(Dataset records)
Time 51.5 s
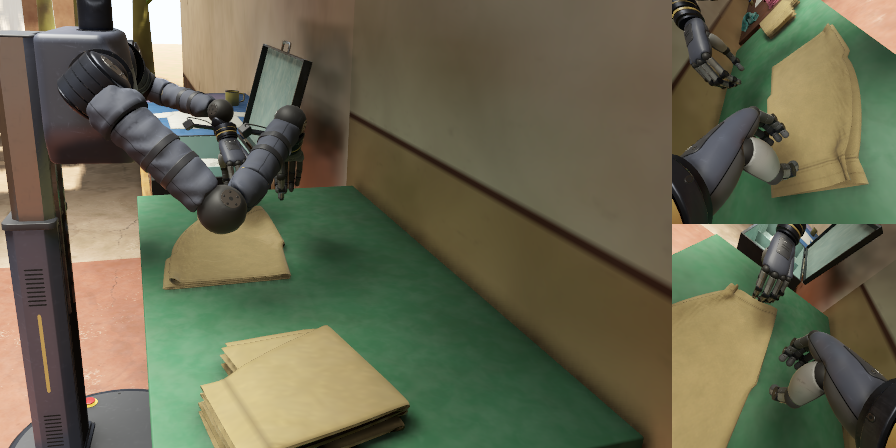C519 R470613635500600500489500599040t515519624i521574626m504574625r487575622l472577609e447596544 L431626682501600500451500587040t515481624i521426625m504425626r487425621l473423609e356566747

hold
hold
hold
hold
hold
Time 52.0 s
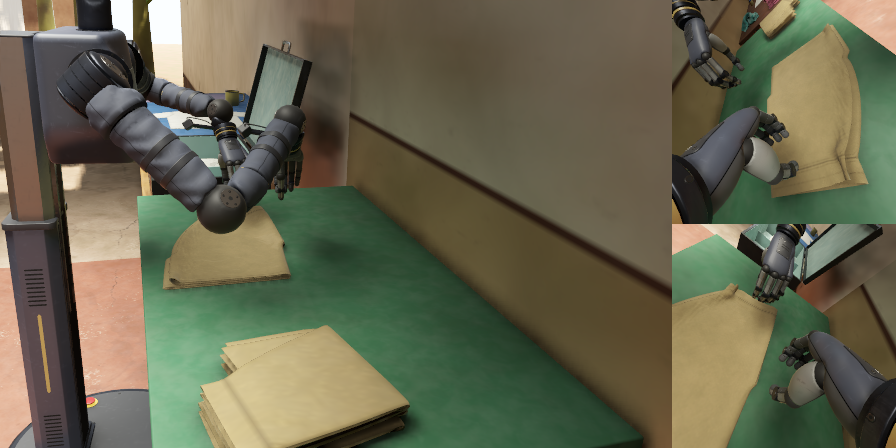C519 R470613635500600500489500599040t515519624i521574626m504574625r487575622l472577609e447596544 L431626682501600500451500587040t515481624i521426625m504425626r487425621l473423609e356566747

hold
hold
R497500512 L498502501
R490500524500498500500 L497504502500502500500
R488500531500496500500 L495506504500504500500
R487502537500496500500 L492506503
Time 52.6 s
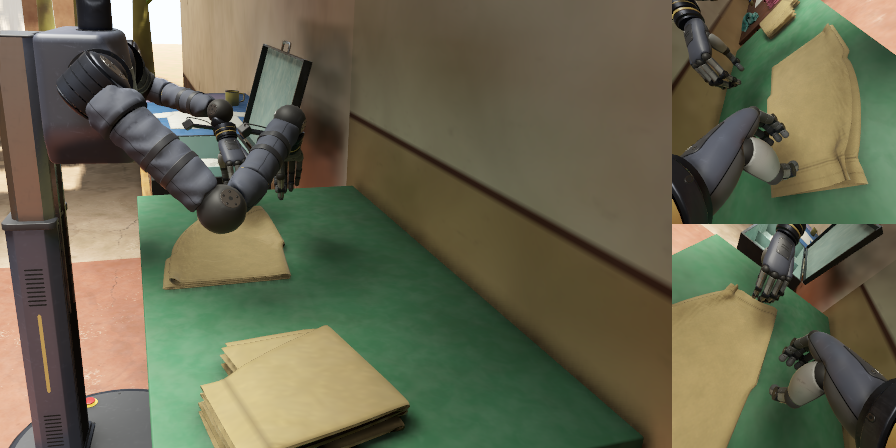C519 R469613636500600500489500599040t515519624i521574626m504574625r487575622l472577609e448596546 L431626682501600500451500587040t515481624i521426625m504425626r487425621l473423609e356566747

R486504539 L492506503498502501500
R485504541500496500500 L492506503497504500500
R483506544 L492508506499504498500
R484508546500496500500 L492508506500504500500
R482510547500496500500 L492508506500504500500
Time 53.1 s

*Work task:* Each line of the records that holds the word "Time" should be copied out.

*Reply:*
Time 51.5 s
Time 52.0 s
Time 52.6 s
Time 53.1 s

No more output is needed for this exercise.